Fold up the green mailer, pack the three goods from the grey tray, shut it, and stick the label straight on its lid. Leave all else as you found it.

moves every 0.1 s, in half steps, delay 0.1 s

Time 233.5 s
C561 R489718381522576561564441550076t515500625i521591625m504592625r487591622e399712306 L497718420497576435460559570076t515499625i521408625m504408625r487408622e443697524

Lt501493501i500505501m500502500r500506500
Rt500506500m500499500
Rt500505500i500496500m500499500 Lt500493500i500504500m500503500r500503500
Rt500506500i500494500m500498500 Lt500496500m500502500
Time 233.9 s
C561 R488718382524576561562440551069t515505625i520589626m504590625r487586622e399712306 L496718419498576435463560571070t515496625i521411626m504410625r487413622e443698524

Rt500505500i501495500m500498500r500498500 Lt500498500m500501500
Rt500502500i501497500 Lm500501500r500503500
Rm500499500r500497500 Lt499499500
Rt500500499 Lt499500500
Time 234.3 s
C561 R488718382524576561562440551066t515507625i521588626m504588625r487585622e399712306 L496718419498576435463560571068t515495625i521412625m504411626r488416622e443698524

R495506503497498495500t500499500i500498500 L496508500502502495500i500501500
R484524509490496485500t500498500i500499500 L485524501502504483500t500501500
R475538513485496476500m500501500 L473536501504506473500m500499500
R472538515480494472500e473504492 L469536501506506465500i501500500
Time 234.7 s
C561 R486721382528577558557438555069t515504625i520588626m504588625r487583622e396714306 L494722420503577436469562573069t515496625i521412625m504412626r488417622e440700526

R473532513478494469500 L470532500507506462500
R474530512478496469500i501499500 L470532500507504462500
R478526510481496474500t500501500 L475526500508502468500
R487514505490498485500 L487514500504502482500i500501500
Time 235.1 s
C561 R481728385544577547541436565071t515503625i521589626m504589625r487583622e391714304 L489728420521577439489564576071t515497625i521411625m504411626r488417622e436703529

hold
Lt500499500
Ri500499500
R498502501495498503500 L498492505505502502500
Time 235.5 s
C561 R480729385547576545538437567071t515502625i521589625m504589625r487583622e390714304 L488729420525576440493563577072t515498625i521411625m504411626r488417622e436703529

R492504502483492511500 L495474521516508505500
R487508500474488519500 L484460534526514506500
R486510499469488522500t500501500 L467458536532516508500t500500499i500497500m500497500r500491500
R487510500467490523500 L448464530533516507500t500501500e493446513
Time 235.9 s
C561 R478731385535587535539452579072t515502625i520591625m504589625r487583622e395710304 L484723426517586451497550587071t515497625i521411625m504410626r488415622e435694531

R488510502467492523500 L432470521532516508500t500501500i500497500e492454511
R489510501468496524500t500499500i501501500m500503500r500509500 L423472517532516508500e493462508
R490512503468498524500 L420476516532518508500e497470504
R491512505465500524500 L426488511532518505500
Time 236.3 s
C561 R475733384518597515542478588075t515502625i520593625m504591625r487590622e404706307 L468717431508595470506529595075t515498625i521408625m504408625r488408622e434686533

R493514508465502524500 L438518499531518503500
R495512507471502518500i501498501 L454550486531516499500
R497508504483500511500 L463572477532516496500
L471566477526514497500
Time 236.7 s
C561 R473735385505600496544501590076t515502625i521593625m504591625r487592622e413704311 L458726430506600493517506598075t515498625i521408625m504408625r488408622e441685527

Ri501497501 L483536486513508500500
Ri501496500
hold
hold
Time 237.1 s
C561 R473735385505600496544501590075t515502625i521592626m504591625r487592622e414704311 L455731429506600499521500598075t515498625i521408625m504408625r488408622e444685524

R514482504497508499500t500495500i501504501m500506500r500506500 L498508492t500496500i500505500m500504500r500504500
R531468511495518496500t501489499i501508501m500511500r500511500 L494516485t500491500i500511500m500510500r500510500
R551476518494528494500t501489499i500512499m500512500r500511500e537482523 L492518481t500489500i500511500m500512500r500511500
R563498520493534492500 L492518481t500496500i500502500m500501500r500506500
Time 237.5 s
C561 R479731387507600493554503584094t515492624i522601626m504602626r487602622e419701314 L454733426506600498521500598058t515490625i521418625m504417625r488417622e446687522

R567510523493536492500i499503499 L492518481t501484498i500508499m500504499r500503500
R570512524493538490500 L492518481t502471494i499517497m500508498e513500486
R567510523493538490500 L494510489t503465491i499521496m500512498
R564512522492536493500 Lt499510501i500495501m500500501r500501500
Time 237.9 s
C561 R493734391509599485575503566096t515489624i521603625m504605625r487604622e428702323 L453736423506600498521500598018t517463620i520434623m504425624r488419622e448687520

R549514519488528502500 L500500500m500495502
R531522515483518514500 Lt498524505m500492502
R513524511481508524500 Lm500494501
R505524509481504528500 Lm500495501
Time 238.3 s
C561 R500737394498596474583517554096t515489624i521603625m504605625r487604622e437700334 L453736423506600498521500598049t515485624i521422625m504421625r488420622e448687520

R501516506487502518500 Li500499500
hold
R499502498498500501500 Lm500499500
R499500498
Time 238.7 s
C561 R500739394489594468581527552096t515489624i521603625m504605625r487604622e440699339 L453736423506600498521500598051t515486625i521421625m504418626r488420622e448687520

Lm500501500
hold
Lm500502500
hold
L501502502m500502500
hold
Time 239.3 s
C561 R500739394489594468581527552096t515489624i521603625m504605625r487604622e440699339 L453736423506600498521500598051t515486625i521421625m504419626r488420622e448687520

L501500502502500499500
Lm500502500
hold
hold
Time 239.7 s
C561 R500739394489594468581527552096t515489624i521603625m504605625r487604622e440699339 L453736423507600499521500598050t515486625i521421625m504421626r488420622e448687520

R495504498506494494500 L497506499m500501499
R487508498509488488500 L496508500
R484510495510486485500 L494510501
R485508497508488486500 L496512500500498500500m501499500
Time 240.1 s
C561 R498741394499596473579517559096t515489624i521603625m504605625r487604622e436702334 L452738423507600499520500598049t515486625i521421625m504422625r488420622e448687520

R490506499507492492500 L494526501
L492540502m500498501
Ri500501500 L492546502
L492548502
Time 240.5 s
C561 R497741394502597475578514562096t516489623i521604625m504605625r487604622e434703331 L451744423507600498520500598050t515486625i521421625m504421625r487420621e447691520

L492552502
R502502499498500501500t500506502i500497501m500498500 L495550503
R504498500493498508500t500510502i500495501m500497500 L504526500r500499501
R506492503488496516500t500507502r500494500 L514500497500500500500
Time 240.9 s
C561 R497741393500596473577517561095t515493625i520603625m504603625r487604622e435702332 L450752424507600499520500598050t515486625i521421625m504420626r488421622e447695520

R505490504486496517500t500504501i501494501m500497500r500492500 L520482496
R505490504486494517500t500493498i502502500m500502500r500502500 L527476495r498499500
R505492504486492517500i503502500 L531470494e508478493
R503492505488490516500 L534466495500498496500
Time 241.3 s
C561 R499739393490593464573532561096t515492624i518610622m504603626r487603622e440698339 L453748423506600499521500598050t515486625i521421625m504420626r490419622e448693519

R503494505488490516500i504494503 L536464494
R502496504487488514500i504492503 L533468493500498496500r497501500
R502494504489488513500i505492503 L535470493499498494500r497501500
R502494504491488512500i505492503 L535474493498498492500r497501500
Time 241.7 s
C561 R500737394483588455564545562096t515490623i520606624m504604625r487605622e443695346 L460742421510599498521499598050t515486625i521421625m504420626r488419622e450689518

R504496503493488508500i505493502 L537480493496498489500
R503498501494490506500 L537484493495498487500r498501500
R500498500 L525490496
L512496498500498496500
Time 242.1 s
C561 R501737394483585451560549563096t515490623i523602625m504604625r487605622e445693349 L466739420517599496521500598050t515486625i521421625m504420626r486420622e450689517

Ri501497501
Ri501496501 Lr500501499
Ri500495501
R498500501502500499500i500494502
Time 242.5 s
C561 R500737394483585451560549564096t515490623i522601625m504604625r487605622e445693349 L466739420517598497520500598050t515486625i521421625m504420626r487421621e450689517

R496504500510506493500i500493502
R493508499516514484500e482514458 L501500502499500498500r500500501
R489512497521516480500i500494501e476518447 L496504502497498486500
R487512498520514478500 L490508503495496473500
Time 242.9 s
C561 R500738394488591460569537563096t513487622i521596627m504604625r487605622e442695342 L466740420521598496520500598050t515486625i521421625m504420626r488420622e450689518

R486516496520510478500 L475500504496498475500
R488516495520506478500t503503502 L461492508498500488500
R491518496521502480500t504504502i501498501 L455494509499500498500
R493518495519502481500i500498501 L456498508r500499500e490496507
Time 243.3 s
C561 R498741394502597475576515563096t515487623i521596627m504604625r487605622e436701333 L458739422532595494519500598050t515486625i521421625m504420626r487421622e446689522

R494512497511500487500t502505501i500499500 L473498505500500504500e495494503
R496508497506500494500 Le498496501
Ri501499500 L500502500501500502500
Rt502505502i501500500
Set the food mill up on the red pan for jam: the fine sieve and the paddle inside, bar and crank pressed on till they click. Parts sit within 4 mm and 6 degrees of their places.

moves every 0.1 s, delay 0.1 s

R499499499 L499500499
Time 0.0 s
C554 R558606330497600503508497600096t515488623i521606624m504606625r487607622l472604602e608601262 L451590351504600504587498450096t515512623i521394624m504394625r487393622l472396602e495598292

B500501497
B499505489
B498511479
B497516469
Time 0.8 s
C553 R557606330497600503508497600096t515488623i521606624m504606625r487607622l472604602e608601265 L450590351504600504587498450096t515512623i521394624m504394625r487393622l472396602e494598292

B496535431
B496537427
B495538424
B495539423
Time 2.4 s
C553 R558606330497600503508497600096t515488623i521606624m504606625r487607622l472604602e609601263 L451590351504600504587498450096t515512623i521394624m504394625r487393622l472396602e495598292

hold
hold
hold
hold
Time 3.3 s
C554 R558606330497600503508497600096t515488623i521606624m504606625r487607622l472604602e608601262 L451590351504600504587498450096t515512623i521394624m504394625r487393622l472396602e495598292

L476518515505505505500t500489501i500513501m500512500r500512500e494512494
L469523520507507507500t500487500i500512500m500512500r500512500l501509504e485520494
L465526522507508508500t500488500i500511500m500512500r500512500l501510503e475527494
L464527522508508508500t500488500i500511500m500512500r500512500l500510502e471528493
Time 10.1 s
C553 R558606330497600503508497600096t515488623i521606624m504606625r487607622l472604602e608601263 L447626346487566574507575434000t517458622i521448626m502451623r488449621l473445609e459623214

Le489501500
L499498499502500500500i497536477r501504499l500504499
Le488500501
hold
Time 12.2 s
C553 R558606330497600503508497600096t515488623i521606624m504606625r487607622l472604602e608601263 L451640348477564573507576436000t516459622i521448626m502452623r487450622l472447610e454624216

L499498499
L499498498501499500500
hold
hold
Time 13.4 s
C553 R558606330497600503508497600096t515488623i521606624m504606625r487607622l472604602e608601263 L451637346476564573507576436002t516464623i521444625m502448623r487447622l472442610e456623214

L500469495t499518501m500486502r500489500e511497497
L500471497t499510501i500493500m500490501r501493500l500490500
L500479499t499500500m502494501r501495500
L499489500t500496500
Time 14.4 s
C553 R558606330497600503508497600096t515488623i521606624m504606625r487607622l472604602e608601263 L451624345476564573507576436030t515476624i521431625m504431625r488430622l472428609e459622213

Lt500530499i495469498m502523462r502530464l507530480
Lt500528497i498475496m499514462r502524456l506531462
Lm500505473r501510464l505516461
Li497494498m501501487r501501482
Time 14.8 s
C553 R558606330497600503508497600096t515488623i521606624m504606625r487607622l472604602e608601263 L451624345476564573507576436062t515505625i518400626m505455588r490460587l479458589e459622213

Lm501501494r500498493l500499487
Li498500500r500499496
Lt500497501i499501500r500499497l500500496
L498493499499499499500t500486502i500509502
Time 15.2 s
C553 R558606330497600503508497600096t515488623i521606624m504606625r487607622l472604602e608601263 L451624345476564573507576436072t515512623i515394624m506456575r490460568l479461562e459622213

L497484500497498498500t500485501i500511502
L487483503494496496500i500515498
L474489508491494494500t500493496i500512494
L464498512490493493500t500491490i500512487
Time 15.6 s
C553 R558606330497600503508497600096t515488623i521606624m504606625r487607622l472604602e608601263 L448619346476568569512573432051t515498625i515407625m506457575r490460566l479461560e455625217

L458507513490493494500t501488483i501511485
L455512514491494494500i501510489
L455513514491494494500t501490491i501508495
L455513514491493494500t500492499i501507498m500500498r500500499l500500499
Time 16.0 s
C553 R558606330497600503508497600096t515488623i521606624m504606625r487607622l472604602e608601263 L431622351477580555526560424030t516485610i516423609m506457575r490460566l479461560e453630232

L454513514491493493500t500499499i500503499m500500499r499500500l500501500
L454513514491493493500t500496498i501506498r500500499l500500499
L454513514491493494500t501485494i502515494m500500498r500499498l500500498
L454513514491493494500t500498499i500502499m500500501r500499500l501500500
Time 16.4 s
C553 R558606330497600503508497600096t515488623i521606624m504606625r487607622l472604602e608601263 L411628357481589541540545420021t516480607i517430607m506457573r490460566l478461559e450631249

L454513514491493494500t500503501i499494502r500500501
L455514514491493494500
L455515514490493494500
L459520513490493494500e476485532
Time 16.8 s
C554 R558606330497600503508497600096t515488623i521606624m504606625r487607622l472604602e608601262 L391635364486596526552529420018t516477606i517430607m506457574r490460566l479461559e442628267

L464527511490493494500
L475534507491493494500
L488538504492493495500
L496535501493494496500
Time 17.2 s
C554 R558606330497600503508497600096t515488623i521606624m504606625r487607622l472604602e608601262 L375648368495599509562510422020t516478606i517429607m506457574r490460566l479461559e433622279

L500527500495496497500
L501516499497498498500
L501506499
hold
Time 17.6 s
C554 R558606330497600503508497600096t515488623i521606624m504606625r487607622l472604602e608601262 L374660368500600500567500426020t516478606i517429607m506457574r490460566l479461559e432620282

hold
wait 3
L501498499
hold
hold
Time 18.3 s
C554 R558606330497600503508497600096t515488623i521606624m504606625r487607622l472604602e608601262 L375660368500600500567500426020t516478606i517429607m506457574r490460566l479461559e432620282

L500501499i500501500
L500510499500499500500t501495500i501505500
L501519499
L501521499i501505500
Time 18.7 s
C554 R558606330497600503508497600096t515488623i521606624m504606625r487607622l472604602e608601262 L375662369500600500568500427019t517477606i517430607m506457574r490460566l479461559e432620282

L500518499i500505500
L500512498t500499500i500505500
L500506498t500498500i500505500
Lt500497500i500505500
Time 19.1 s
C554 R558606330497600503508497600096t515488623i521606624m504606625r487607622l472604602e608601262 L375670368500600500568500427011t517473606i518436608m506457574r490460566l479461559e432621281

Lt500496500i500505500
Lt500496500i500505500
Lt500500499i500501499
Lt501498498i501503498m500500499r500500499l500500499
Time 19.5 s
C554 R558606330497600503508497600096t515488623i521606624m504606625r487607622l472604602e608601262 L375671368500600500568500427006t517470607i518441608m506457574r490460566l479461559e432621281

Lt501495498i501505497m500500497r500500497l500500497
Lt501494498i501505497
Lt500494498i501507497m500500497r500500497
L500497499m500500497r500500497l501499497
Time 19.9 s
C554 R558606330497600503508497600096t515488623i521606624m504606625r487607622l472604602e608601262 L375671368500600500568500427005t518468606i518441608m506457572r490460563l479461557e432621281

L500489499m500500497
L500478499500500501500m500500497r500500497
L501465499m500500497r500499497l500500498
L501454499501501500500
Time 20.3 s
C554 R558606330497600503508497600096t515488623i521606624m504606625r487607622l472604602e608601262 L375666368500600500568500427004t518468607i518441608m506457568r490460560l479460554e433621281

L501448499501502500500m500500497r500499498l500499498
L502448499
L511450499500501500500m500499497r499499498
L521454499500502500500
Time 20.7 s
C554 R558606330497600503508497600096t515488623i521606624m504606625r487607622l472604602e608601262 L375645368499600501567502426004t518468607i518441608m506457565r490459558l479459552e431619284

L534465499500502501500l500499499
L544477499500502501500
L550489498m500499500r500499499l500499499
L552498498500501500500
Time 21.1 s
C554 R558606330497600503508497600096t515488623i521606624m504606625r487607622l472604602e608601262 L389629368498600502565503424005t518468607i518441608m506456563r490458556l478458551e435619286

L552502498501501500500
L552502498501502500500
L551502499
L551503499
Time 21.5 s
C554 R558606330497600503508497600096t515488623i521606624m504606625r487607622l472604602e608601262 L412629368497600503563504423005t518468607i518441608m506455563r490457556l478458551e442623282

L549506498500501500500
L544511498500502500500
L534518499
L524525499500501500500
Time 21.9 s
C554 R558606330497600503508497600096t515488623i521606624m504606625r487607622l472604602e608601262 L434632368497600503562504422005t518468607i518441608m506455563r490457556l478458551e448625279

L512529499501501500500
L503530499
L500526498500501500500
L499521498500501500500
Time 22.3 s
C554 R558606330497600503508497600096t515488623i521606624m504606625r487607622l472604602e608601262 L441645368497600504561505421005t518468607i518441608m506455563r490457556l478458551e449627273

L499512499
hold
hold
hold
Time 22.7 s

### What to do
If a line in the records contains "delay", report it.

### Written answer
moves every 0.1 s, in half steps, delay 0.1 s
moves every 0.1 s, delay 0.1 s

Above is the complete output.